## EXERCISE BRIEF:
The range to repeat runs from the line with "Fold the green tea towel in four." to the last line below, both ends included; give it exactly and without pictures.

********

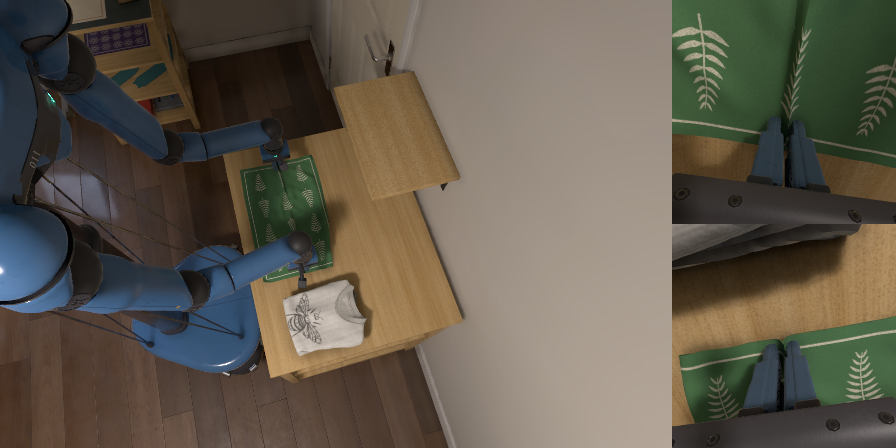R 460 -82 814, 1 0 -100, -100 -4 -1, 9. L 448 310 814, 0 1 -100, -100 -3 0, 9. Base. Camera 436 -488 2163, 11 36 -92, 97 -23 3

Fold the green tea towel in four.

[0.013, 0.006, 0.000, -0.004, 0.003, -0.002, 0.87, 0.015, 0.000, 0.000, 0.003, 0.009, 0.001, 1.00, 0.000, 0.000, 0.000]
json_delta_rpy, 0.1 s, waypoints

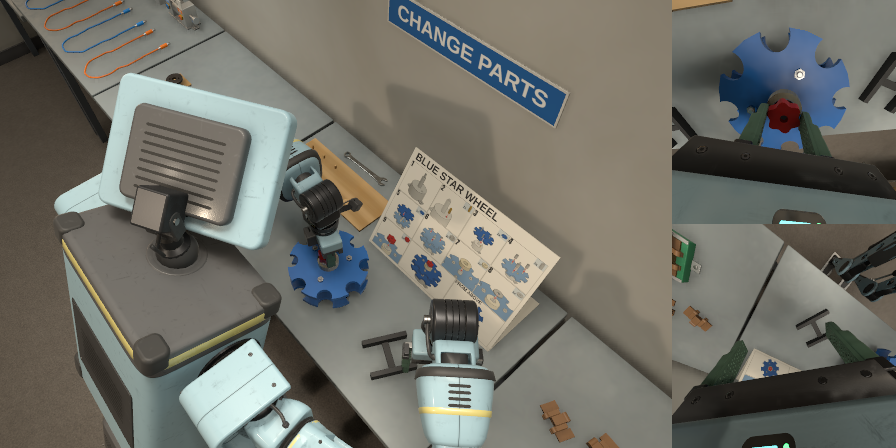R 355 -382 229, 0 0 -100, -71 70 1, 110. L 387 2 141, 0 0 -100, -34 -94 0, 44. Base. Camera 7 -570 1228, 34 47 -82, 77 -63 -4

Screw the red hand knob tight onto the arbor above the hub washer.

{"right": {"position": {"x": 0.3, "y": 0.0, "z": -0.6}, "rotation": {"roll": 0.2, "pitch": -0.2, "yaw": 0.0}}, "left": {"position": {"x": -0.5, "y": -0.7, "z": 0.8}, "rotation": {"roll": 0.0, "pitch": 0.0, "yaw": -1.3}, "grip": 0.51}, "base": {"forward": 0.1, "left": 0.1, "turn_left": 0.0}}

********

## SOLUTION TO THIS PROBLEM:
Fold the green tea towel in four.

[0.013, 0.006, 0.000, -0.004, 0.003, -0.002, 0.87, 0.015, 0.000, 0.000, 0.003, 0.009, 0.001, 1.00, 0.000, 0.000, 0.000]
json_delta_rpy, 0.1 s, waypoints

R 355 -382 229, 0 0 -100, -71 70 1, 110. L 387 2 141, 0 0 -100, -34 -94 0, 44. Base. Camera 7 -570 1228, 34 47 -82, 77 -63 -4

Screw the red hand knob tight onto the arbor above the hub washer.

{"right": {"position": {"x": 0.3, "y": 0.0, "z": -0.6}, "rotation": {"roll": 0.2, "pitch": -0.2, "yaw": 0.0}}, "left": {"position": {"x": -0.5, "y": -0.7, "z": 0.8}, "rotation": {"roll": 0.0, "pitch": 0.0, "yaw": -1.3}, "grip": 0.51}, "base": {"forward": 0.1, "left": 0.1, "turn_left": 0.0}}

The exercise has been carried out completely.